Veio então o rádio, no limiar do século 20, e com ele a mesma esperança de democratização do acesso e liberdade de expressão. Doce ilusão. Nas frequências do rádio voaram as ideologias das forças colonial-imperialistas, com enorme importância especialmente no período da segunda Grande Guerra e, depois, na chamada guerra fria.
A influência de emissoras como a BBC de Londres, na Grã-Bretanha, e da Voz da América, nos EUA, para citar dois exemplos, foi brutal no período pós-guerra. É claro que, de outra lado, havia a rádio de Moscou, também com potentes transmissores em Ondas Curtas, e, já na década de 60, a rádio de Havana, em Cuba, que entrava rachando em toda a América Latina, especialmente na região amazônica.
Mas, também aí era possível ter controle. A BBC e a Voz praticaram incontáveis vezes o recurso do jamming, que significa “engarrafamento” e, no caso, expressa o ato de entrar com uma onda magnética sobre outra, na mesma frequência, e assim picotar a transmissão indesejada.

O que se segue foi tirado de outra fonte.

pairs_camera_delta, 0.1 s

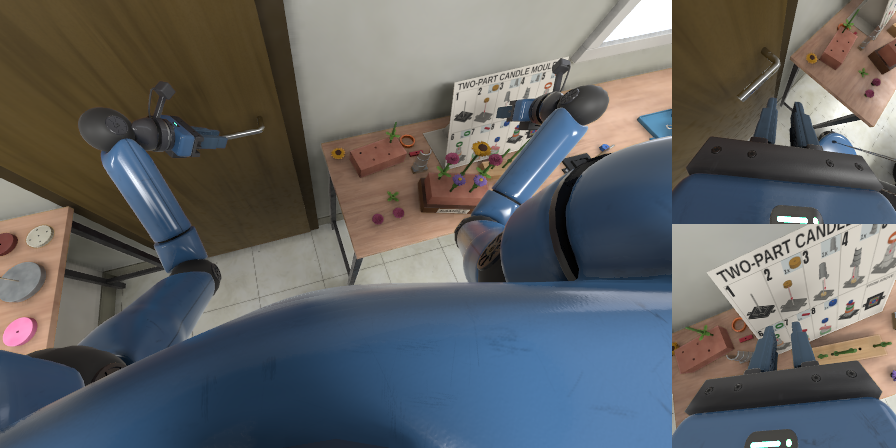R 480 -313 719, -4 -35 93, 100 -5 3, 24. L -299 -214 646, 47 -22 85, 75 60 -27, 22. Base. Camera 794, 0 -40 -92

Nós temos um grande exemplo disso aqui no Brasil. A Rádio Nacional da Amazônia, estatal, foi criada durante a ditadura militar para embananar as ondas da Rádio de Havana. O objetivo foi plenamente atingido. Não havia essa preocupação, por exemplo, com a BBC da Jamaica, que era colônia britânica, e isso explica a influência da música caribenha na região norte do País, especialmente no Maranhão.
O fato é que, também no caso do rádio, a mídia ficou nas mãos de estados e de grandes grupos econômicos com a mesma coloração ideológica. E é esta a situação que até hoje vigora.
Com o advento da TV, de novo se esperava alguma forma de abertura. Mas, a TV incorporou, no caso dos EUA, a prática que já vinha em curso no cinema desde antes da guerra, com o conhecido uso de Hollywood como base de difusão da ideologia ianque.
Mesmo no Brasil, onde a matriz da TV foi o rádio e não o cinema, ocorreu o mesmo processo, já que ainda hoje boa parte da programação televisiva daqui é de enlatados, termo que vem das latas redondas que traziam os filmes do cinema e, depois, os programas de TV.
O processo que se vê agora segue o mesmo caminho. É certo que a Internet abre chances que eram inexistentes e amplia a possibilidade de acesso. Não há dúvida sobre isso. A questão, no entanto, é que os limites já estão bastante bem desenhados.